Are We Getting False Survival Warnings From Fake News?

You must have heard of those metered strikes that never happen. Or the fact that some of the world’s islands may only exist for a decade or so before being submerged by global warming, but they still exist half a century later. While global warming may be a threat, are we still getting fake survival warnings to prepare ourselves when the time comes?

All major issues related to individual nations such as the 2016 presidential election in the US and the Brexit vote in the United Kingdom or issues that are of concern to the whole world such as global warming and climate change are threatened by fake news that can lead to There are disastrous results. While the topic of fake news has gained a wider audience after the 2016 US election, fake news still has a worrying effect on us.

Fake news is not a recent phenomenon and has been in existence for a long time but with the spread of internet and social media its influence has become more widespread. The phenomenon of fake news has been aided by the rapid expansion of the digital medium and its ability to quickly deliver any message across the globe. This leads to a situation where such fake news cannot be investigated, verified or challenged before being made available worldwide.

Scientists are battling with fake news. Scientists studying climate change are grappling with this phenomenon of fake news, which has been able to sow the seeds of confusion in the minds of the general public, whose support is needed to implement changes to save the environment as well as make decisions. It is the responsibility of the taker. To make decisions that are necessary, even when painful, to prevent further environmental damage.

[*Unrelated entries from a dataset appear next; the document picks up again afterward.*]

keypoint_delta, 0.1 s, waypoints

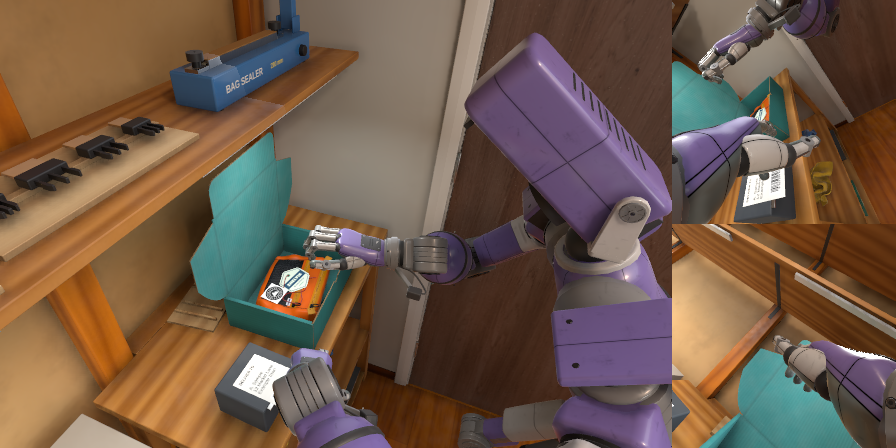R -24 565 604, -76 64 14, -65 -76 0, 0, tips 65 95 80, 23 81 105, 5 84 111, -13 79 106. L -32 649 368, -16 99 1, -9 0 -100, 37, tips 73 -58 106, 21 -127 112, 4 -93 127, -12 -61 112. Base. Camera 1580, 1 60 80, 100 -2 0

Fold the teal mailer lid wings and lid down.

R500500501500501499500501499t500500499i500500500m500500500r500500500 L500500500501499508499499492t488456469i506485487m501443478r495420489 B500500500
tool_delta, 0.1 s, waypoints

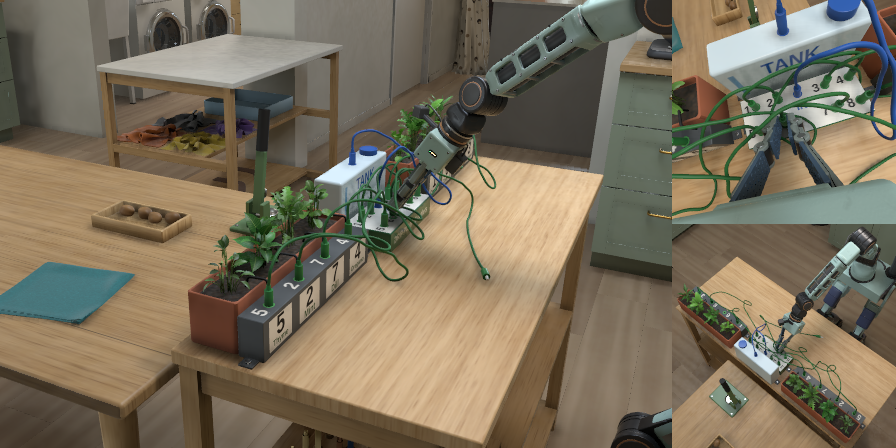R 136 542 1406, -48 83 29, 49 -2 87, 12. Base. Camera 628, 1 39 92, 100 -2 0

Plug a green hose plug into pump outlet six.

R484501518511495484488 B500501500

In such a scenario it is necessary that scientists intensify their efforts for wide dissemination of correct and factual data so that people become more science literate and appreciate facts and do not leak misinformation campaigns and deliberate fake news. World bodies such as the United Nations believe that the 2030 Sustainable Development Goals can be met only if scientific literature and discoveries find a wider audience.

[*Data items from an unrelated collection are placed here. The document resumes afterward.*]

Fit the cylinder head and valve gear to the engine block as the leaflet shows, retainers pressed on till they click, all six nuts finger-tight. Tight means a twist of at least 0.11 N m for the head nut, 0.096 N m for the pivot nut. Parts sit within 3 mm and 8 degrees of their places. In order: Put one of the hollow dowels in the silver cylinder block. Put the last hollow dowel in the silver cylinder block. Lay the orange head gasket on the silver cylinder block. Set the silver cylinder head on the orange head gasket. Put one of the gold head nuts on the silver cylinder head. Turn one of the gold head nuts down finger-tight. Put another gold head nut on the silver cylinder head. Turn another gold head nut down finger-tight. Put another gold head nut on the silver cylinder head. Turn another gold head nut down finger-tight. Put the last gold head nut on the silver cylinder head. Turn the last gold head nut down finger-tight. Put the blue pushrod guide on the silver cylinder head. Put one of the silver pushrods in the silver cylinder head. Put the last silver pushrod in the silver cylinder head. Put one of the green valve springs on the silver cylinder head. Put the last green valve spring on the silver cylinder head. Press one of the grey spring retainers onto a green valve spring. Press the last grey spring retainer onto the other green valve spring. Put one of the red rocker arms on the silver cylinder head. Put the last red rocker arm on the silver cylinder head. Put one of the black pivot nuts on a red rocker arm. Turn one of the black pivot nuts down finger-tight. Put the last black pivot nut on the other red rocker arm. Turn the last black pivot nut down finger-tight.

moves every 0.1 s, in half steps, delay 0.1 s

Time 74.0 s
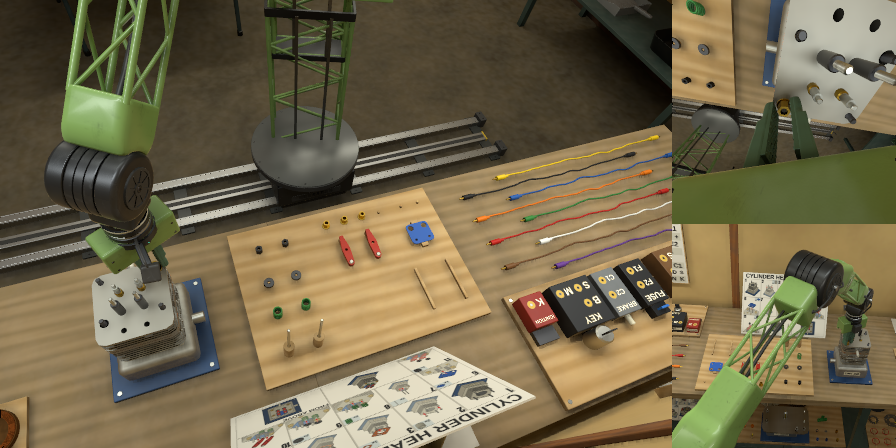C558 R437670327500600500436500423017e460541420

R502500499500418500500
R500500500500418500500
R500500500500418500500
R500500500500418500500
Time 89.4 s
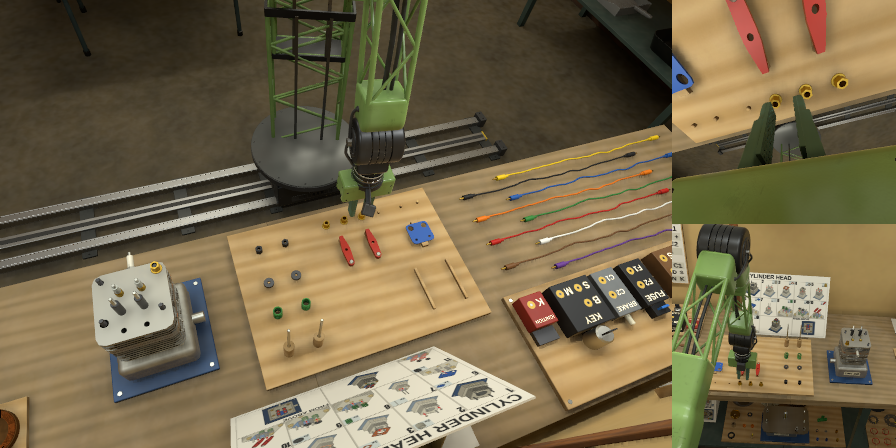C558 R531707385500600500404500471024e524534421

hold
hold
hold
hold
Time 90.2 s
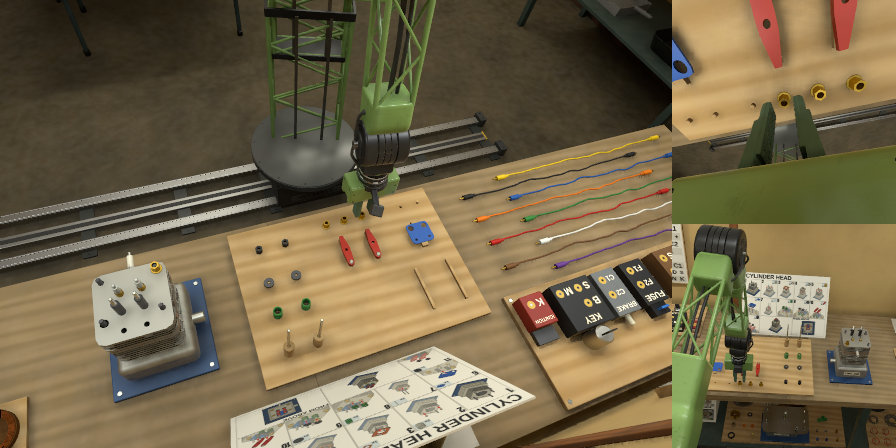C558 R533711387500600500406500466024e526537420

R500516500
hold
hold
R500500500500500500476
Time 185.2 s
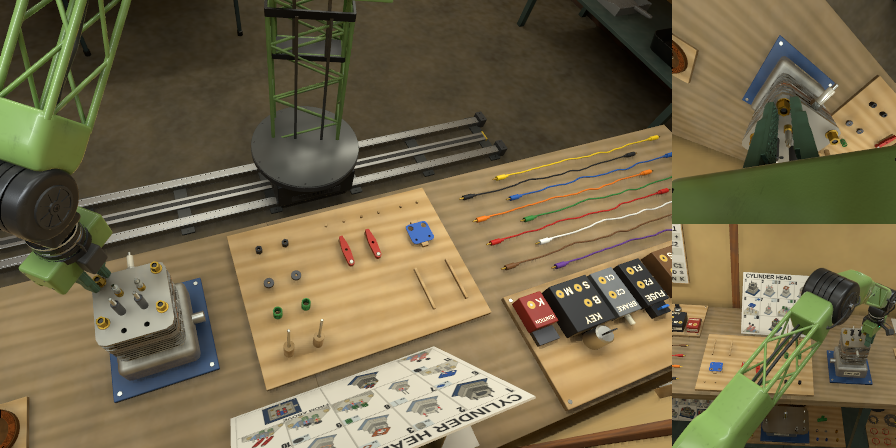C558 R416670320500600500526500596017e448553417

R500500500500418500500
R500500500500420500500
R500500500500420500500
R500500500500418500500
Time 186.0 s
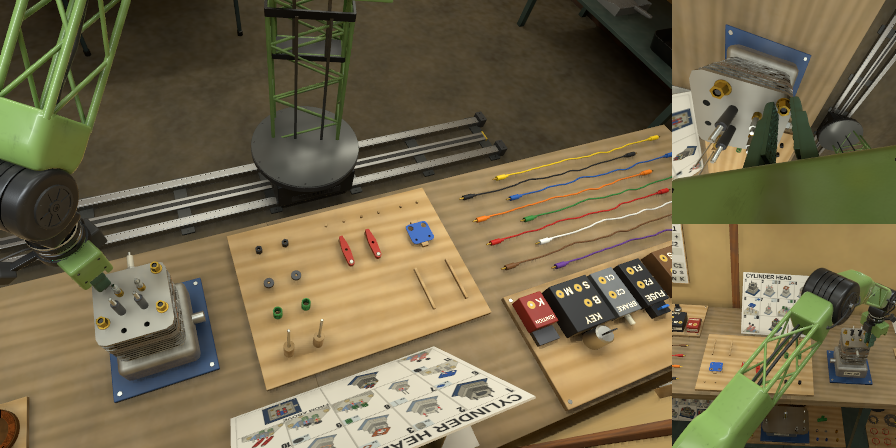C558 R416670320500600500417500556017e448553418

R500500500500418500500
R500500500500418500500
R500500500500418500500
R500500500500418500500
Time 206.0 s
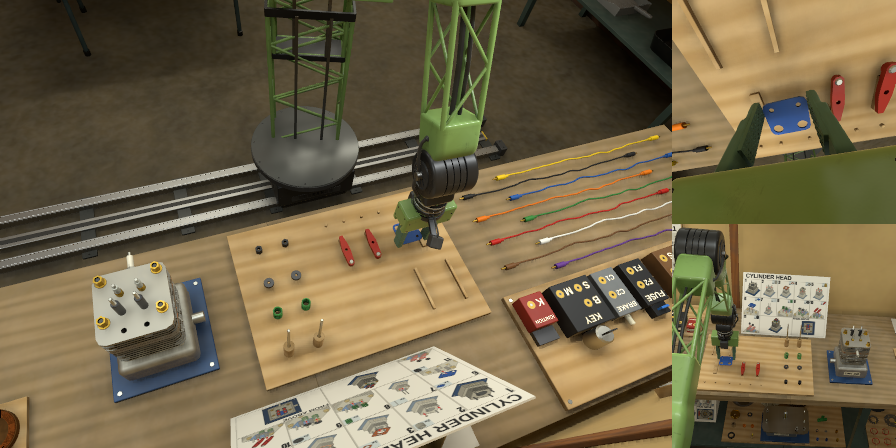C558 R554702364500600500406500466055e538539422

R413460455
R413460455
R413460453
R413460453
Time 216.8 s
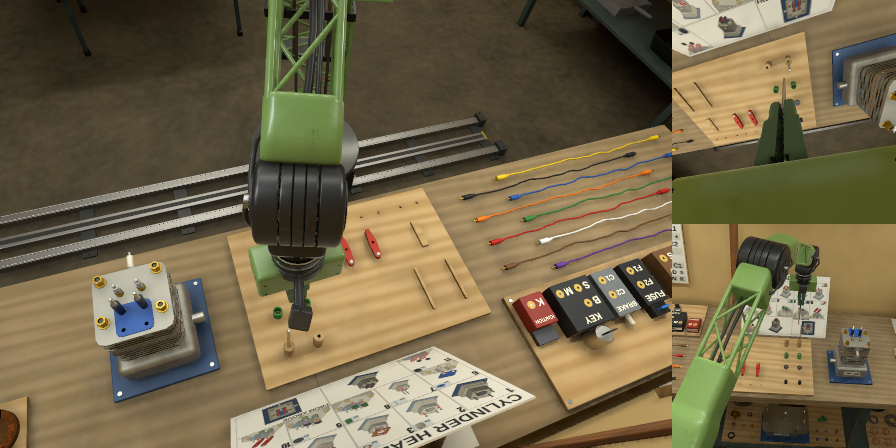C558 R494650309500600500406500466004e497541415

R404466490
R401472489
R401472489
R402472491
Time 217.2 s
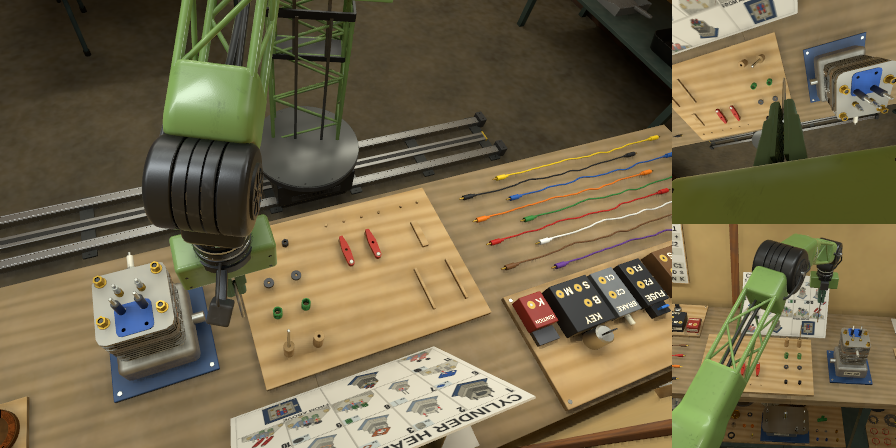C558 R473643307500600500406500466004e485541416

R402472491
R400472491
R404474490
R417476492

Misinformation campaigns and deliberately leaked fake news and controversies have led to a situation where surveys from both the US and UK show that even though most scientists agree with the fact that the phenomenon of modern-day climate change is significant. To some extent inspired by human activities. The general public is not aware of such a consensus on the issue, while many believe that it is still an unresolved issue. Such a massive denial of climate change and its causes is a direct result of the failure of the scientific community to effectively challenge fake news about the issue.

A change in habits is needed. In their quest for wide dissemination of accurate and factual data, scientists must take as their main objective their long inherent habit of sharing information among the scientific community and instead share their information not only with the scientific community but with the general public. Develop the habit of sharing. public too.

Scientists in their quest for dissemination of scientific information should make use of the help of latest technological tools so that they are able to develop effective means of two-way communication with the general public. The new interdisciplinary field of translational ecology could help scientists work toward turning environmental research into public policy.

Changing the current scenario to one where society understands and appreciates their point of view and is able to ascertain and understand the facts about climate change, if environmental issues are to gain wide support across the world. One way we can support the development of scientific thinking is by knowing what fake news is and trying to stop it from spreading.

What is Fake News? Since ancient times, rulers have skewered and planted news to serve their own interests. But distorting any news according to one’s beliefs or ideology cannot be called fake news. Fake news can be described as a completely fabricated story without any basis which has been prepared by vested interests to serve their purpose.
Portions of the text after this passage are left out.